If $A\in \mbox{Rings}\subset E_\infty\mbox{-rings}$, what is the equivalence between objects of $\mathcal{D}(\mbox{Mod}_A)$ and $A$-module spectra? In Lurie's "A Survey of Elliptic Cohomology", he writes on page 14 that if $A$ is an ordinary commutative ring considered as an $E_\infty$-ring, then $A$-module spectra are the same thing as objects of the derived category of $A$-modules.  This is mysterious to me.  On the one hand, to an $A$-module spectrum $M$ we might associate the $A$-modules $\pi_n(M)$, but I don't know of any interesting maps between these; perhaps this will just end up being the homology of any representative chain complex of $A$-modules.  But then, I certainly don't see a natural way of getting from an object of $\mathcal{D}(\mbox{Mod}_A)$ to an $A$-module spectrum.
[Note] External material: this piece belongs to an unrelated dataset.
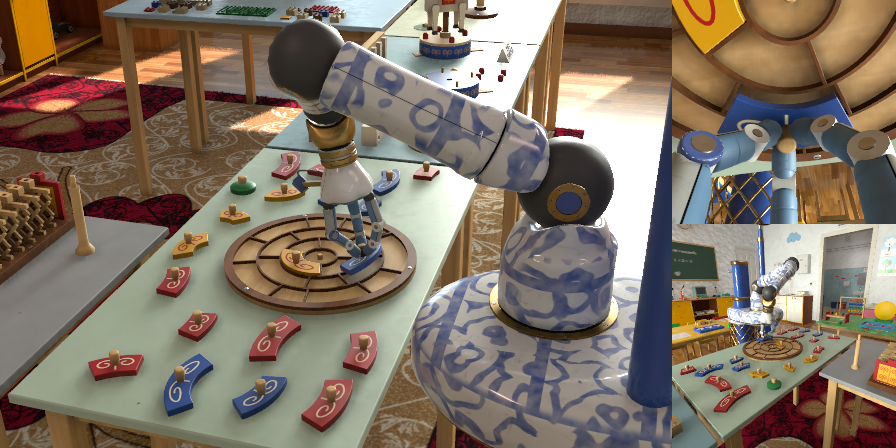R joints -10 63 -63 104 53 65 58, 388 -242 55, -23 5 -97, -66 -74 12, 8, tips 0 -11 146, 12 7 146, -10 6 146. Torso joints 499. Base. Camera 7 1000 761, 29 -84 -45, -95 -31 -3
Incidentally, what does this induce on the level of categories?  The obvious first guess is that $A$-module spectra actually form a topological category and that passing to $\mathcal{D}(\mbox{Mod}_A)$ applies $\pi_0$.
 A: This question already has been answered in the comments. 
(Tilson) We regard a commutative ring as an $E_\infty$ spectrum via the EM functor $H$. This is definitely what Jacob is doing. One could also use associative rings and $A_\infty$ spectra for what follows.
(Wilson) Many of the correspondences between algebra and stable homotopy theory are described in Chapter 7 in Lurie's higher algebra book. 
(Muro) The correspondence between algebras/modules and the associated EM-spectra is laid out in  math.uic.edu/~bshipley/zdga17.pdf (Cor 2.15) which depends on her paper with Stefan Schwede "Equivalences of monoidal model categories."
It is a bit technical, but is easier to work out the correspondence if you restrict to non-negatively graded $\mathbb{Z}$-chain complexes and connective $H\mathbb{Z}$-modules. The correspondence can be spread into two stages:
1) Use the Dold-Kan correspondence to move between chain complexes and simplicial abelian groups.
2) Take the geometric realization of your simplicial abelian group which is a topological abelian group and hence an infinite loop space, so we can take its associated connective spectrum (by repeatedly applying the bar construction). The fact that geometric realization preserves products can then be used to see that this spectrum is an $H\mathbb{Z}$-module.
Now given an $H\mathbb{Z}$-module $M$ we can form the associated simplicial abelian group $H\mathbb{Z}-mod(H\mathbb{Z}\wedge\Sigma^\infty_+ \Delta^i, M)$ to go back. 
This equivalence induces an equivalence their associated stable infinity categories.